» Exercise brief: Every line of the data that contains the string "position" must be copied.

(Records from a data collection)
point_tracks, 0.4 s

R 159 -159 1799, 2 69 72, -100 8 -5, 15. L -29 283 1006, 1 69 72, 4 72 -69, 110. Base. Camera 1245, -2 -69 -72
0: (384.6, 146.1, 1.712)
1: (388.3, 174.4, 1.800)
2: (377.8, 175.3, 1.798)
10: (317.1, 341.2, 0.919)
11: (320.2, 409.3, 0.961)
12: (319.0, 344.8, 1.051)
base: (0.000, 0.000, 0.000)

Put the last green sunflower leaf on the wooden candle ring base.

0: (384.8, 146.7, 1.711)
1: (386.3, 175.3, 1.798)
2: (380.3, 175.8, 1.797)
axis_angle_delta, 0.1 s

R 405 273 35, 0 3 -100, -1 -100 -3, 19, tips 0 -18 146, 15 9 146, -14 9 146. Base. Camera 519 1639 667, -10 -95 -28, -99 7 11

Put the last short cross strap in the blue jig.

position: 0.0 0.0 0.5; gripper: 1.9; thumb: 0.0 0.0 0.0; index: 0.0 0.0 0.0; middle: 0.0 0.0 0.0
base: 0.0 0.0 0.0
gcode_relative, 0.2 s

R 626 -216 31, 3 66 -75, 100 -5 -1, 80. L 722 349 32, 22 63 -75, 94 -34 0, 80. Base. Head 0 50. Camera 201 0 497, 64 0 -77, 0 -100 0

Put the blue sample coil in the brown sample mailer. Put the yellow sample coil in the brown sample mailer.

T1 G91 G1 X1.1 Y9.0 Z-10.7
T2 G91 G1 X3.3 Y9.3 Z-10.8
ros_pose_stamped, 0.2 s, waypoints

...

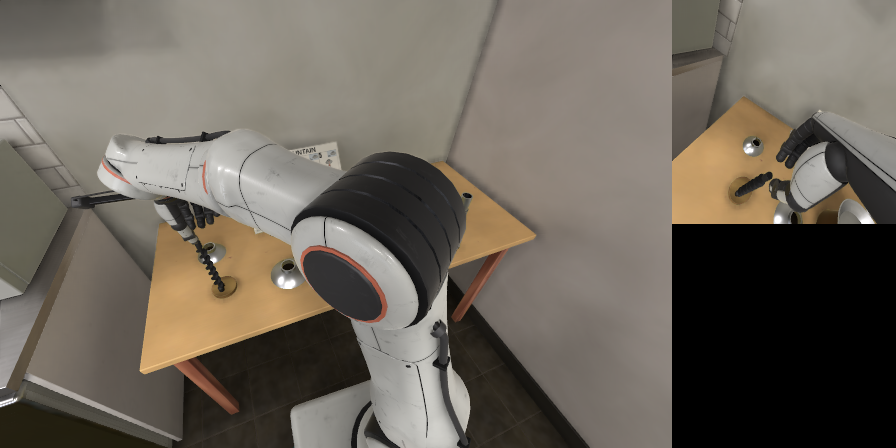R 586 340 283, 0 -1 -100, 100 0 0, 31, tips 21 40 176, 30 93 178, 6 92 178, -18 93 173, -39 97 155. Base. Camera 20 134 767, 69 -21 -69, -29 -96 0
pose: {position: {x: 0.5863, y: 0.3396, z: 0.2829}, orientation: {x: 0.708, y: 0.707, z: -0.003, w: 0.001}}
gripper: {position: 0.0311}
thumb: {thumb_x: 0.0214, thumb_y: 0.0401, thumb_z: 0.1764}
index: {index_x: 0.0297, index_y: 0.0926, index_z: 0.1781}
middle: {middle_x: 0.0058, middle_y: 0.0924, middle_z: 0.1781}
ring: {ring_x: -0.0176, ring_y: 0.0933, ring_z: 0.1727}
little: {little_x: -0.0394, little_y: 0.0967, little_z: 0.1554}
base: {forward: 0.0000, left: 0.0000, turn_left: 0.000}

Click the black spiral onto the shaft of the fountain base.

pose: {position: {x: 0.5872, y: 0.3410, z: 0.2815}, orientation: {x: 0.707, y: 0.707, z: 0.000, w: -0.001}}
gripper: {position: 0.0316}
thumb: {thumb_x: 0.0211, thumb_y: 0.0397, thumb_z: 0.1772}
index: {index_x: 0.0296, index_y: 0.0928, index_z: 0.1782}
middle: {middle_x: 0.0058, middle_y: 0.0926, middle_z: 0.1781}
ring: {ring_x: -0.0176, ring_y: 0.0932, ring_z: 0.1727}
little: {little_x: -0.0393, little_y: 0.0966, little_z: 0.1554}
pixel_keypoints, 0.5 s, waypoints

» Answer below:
position: 0.0 0.0 0.5; gripper: 1.9; thumb: 0.0 0.0 0.0; index: 0.0 0.0 0.0; middle: 0.0 0.0 0.0
pose: {position: {x: 0.5863, y: 0.3396, z: 0.2829}, orientation: {x: 0.708, y: 0.707, z: -0.003, w: 0.001}}
gripper: {position: 0.0311}
pose: {position: {x: 0.5872, y: 0.3410, z: 0.2815}, orientation: {x: 0.707, y: 0.707, z: 0.000, w: -0.001}}
gripper: {position: 0.0316}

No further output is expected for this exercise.